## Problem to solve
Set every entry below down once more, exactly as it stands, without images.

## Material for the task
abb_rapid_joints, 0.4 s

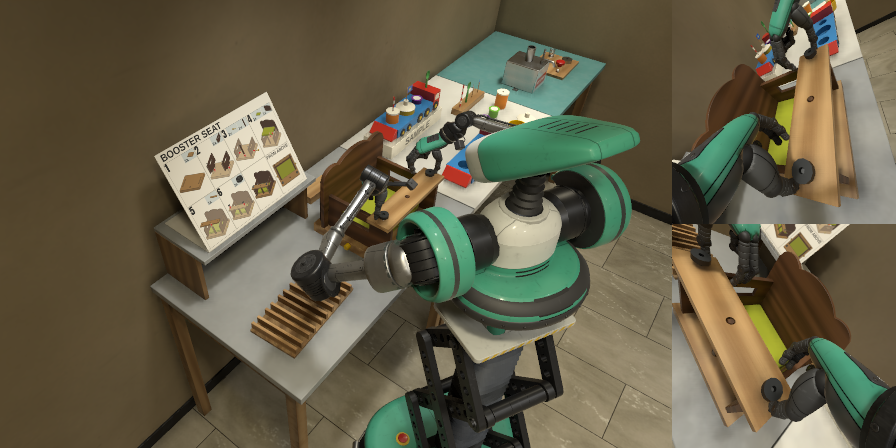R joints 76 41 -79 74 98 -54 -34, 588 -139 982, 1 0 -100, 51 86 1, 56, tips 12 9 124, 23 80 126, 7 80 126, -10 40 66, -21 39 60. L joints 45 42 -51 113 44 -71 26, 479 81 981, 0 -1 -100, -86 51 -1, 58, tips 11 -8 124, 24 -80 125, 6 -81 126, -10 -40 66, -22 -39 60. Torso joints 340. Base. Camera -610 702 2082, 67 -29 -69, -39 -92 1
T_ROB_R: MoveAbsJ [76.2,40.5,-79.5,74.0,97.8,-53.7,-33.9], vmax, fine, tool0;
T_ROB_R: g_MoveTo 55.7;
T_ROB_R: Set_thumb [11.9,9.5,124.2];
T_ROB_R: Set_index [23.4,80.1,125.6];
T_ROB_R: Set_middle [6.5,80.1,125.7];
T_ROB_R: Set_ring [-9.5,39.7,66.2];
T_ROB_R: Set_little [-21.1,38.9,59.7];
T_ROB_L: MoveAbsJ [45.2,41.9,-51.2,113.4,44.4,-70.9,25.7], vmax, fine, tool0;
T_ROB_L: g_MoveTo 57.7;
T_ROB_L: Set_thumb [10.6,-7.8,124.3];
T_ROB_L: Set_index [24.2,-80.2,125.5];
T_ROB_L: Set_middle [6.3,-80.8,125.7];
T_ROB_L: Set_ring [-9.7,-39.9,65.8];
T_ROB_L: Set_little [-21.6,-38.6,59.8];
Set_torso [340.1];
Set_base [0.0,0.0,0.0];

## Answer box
abb_rapid_joints, 0.4 s

R joints 76 41 -79 74 98 -54 -34, 588 -139 982, 1 0 -100, 51 86 1, 56, tips 12 9 124, 23 80 126, 7 80 126, -10 40 66, -21 39 60. L joints 45 42 -51 113 44 -71 26, 479 81 981, 0 -1 -100, -86 51 -1, 58, tips 11 -8 124, 24 -80 125, 6 -81 126, -10 -40 66, -22 -39 60. Torso joints 340. Base. Camera -610 702 2082, 67 -29 -69, -39 -92 1
T_ROB_R: MoveAbsJ [76.2,40.5,-79.5,74.0,97.8,-53.7,-33.9], vmax, fine, tool0;
T_ROB_R: g_MoveTo 55.7;
T_ROB_R: Set_thumb [11.9,9.5,124.2];
T_ROB_R: Set_index [23.4,80.1,125.6];
T_ROB_R: Set_middle [6.5,80.1,125.7];
T_ROB_R: Set_ring [-9.5,39.7,66.2];
T_ROB_R: Set_little [-21.1,38.9,59.7];
T_ROB_L: MoveAbsJ [45.2,41.9,-51.2,113.4,44.4,-70.9,25.7], vmax, fine, tool0;
T_ROB_L: g_MoveTo 57.7;
T_ROB_L: Set_thumb [10.6,-7.8,124.3];
T_ROB_L: Set_index [24.2,-80.2,125.5];
T_ROB_L: Set_middle [6.3,-80.8,125.7];
T_ROB_L: Set_ring [-9.7,-39.9,65.8];
T_ROB_L: Set_little [-21.6,-38.6,59.8];
Set_torso [340.1];
Set_base [0.0,0.0,0.0];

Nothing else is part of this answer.